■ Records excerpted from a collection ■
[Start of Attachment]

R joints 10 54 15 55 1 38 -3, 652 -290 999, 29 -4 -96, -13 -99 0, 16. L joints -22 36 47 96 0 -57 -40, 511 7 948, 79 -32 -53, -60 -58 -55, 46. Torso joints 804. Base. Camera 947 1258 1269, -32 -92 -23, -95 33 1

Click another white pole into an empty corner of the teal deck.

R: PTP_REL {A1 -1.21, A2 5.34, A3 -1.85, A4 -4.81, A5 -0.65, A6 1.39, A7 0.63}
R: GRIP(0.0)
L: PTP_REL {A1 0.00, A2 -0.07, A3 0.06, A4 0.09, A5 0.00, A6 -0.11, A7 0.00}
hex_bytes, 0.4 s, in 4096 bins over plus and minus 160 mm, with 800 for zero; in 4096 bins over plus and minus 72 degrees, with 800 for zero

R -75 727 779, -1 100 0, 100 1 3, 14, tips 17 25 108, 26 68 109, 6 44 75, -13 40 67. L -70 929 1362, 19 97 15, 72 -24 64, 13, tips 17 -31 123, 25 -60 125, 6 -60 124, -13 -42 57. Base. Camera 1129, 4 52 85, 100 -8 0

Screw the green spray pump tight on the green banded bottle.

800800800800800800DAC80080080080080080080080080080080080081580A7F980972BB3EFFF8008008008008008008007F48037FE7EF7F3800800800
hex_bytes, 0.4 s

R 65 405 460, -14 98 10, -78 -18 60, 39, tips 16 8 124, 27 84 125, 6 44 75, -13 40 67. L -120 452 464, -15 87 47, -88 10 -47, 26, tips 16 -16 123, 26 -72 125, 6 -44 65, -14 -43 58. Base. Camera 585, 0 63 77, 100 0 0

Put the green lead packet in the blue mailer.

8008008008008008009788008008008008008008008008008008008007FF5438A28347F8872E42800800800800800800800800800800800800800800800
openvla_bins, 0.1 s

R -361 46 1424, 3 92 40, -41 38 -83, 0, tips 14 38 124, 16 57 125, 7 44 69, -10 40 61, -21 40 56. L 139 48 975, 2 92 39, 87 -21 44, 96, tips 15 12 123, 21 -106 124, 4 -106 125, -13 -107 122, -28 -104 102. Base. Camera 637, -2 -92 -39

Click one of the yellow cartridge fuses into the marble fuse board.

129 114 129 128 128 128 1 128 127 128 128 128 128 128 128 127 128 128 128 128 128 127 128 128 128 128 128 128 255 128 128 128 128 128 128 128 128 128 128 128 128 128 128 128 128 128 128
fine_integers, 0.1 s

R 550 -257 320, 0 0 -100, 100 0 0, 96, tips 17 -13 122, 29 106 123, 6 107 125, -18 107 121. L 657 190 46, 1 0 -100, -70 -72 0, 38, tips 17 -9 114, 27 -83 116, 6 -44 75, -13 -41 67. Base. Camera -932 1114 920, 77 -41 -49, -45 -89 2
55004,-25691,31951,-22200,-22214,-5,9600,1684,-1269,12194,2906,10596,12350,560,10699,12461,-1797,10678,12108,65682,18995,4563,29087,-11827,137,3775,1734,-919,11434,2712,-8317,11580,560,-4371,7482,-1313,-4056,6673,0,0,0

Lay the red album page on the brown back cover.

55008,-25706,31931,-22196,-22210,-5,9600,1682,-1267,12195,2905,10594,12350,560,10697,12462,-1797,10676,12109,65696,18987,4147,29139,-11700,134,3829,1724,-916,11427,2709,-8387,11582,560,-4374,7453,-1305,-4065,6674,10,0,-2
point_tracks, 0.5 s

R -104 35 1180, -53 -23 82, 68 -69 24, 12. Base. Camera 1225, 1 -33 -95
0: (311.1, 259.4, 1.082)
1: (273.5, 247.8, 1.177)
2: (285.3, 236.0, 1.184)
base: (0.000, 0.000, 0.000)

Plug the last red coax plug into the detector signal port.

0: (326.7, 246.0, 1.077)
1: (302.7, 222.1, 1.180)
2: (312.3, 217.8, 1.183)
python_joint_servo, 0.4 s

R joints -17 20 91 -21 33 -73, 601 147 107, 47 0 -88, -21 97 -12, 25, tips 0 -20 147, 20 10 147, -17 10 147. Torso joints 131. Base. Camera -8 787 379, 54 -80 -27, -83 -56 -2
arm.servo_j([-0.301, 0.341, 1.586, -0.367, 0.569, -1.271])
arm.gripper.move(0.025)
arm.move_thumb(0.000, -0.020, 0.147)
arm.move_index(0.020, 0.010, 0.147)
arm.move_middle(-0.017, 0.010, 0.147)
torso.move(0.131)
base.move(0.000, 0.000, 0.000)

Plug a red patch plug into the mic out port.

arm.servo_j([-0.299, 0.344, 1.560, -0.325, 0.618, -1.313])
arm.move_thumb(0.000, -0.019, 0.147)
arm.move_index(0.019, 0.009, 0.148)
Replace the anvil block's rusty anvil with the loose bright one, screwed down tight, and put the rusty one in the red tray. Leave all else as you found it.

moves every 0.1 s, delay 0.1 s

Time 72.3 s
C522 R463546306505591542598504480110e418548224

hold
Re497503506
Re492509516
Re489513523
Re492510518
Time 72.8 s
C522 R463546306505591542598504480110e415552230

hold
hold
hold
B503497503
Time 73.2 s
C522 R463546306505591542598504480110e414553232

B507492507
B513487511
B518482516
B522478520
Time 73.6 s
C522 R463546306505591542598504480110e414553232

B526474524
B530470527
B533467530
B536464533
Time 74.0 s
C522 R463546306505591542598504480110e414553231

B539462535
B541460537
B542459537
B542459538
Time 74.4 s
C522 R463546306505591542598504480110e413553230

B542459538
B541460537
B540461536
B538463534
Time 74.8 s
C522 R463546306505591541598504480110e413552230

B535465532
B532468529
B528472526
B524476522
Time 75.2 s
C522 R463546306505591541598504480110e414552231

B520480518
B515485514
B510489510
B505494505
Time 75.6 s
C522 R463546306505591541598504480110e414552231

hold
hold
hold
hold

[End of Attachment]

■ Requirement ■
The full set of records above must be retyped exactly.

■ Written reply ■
R joints 10 54 15 55 1 38 -3, 652 -290 999, 29 -4 -96, -13 -99 0, 16. L joints -22 36 47 96 0 -57 -40, 511 7 948, 79 -32 -53, -60 -58 -55, 46. Torso joints 804. Base. Camera 947 1258 1269, -32 -92 -23, -95 33 1

Click another white pole into an empty corner of the teal deck.

R: PTP_REL {A1 -1.21, A2 5.34, A3 -1.85, A4 -4.81, A5 -0.65, A6 1.39, A7 0.63}
R: GRIP(0.0)
L: PTP_REL {A1 0.00, A2 -0.07, A3 0.06, A4 0.09, A5 0.00, A6 -0.11, A7 0.00}
hex_bytes, 0.4 s, in 4096 bins over plus and minus 160 mm, with 800 for zero; in 4096 bins over plus and minus 72 degrees, with 800 for zero

R -75 727 779, -1 100 0, 100 1 3, 14, tips 17 25 108, 26 68 109, 6 44 75, -13 40 67. L -70 929 1362, 19 97 15, 72 -24 64, 13, tips 17 -31 123, 25 -60 125, 6 -60 124, -13 -42 57. Base. Camera 1129, 4 52 85, 100 -8 0

Screw the green spray pump tight on the green banded bottle.

800800800800800800DAC80080080080080080080080080080080080081580A7F980972BB3EFFF8008008008008008008007F48037FE7EF7F3800800800
hex_bytes, 0.4 s

R 65 405 460, -14 98 10, -78 -18 60, 39, tips 16 8 124, 27 84 125, 6 44 75, -13 40 67. L -120 452 464, -15 87 47, -88 10 -47, 26, tips 16 -16 123, 26 -72 125, 6 -44 65, -14 -43 58. Base. Camera 585, 0 63 77, 100 0 0

Put the green lead packet in the blue mailer.

8008008008008008009788008008008008008008008008008008008007FF5438A28347F8872E42800800800800800800800800800800800800800800800
openvla_bins, 0.1 s

R -361 46 1424, 3 92 40, -41 38 -83, 0, tips 14 38 124, 16 57 125, 7 44 69, -10 40 61, -21 40 56. L 139 48 975, 2 92 39, 87 -21 44, 96, tips 15 12 123, 21 -106 124, 4 -106 125, -13 -107 122, -28 -104 102. Base. Camera 637, -2 -92 -39

Click one of the yellow cartridge fuses into the marble fuse board.

129 114 129 128 128 128 1 128 127 128 128 128 128 128 128 127 128 128 128 128 128 127 128 128 128 128 128 128 255 128 128 128 128 128 128 128 128 128 128 128 128 128 128 128 128 128 128
fine_integers, 0.1 s

R 550 -257 320, 0 0 -100, 100 0 0, 96, tips 17 -13 122, 29 106 123, 6 107 125, -18 107 121. L 657 190 46, 1 0 -100, -70 -72 0, 38, tips 17 -9 114, 27 -83 116, 6 -44 75, -13 -41 67. Base. Camera -932 1114 920, 77 -41 -49, -45 -89 2
55004,-25691,31951,-22200,-22214,-5,9600,1684,-1269,12194,2906,10596,12350,560,10699,12461,-1797,10678,12108,65682,18995,4563,29087,-11827,137,3775,1734,-919,11434,2712,-8317,11580,560,-4371,7482,-1313,-4056,6673,0,0,0

Lay the red album page on the brown back cover.

55008,-25706,31931,-22196,-22210,-5,9600,1682,-1267,12195,2905,10594,12350,560,10697,12462,-1797,10676,12109,65696,18987,4147,29139,-11700,134,3829,1724,-916,11427,2709,-8387,11582,560,-4374,7453,-1305,-4065,6674,10,0,-2
point_tracks, 0.5 s

R -104 35 1180, -53 -23 82, 68 -69 24, 12. Base. Camera 1225, 1 -33 -95
0: (311.1, 259.4, 1.082)
1: (273.5, 247.8, 1.177)
2: (285.3, 236.0, 1.184)
base: (0.000, 0.000, 0.000)

Plug the last red coax plug into the detector signal port.

0: (326.7, 246.0, 1.077)
1: (302.7, 222.1, 1.180)
2: (312.3, 217.8, 1.183)
python_joint_servo, 0.4 s

R joints -17 20 91 -21 33 -73, 601 147 107, 47 0 -88, -21 97 -12, 25, tips 0 -20 147, 20 10 147, -17 10 147. Torso joints 131. Base. Camera -8 787 379, 54 -80 -27, -83 -56 -2
arm.servo_j([-0.301, 0.341, 1.586, -0.367, 0.569, -1.271])
arm.gripper.move(0.025)
arm.move_thumb(0.000, -0.020, 0.147)
arm.move_index(0.020, 0.010, 0.147)
arm.move_middle(-0.017, 0.010, 0.147)
torso.move(0.131)
base.move(0.000, 0.000, 0.000)

Plug a red patch plug into the mic out port.

arm.servo_j([-0.299, 0.344, 1.560, -0.325, 0.618, -1.313])
arm.move_thumb(0.000, -0.019, 0.147)
arm.move_index(0.019, 0.009, 0.148)
Replace the anvil block's rusty anvil with the loose bright one, screwed down tight, and put the rusty one in the red tray. Leave all else as you found it.

moves every 0.1 s, delay 0.1 s

Time 72.3 s
C522 R463546306505591542598504480110e418548224

hold
Re497503506
Re492509516
Re489513523
Re492510518
Time 72.8 s
C522 R463546306505591542598504480110e415552230

hold
hold
hold
B503497503
Time 73.2 s
C522 R463546306505591542598504480110e414553232

B507492507
B513487511
B518482516
B522478520
Time 73.6 s
C522 R463546306505591542598504480110e414553232

B526474524
B530470527
B533467530
B536464533
Time 74.0 s
C522 R463546306505591542598504480110e414553231

B539462535
B541460537
B542459537
B542459538
Time 74.4 s
C522 R463546306505591542598504480110e413553230

B542459538
B541460537
B540461536
B538463534
Time 74.8 s
C522 R463546306505591541598504480110e413552230

B535465532
B532468529
B528472526
B524476522
Time 75.2 s
C522 R463546306505591541598504480110e414552231

B520480518
B515485514
B510489510
B505494505
Time 75.6 s
C522 R463546306505591541598504480110e414552231

hold
hold
hold
hold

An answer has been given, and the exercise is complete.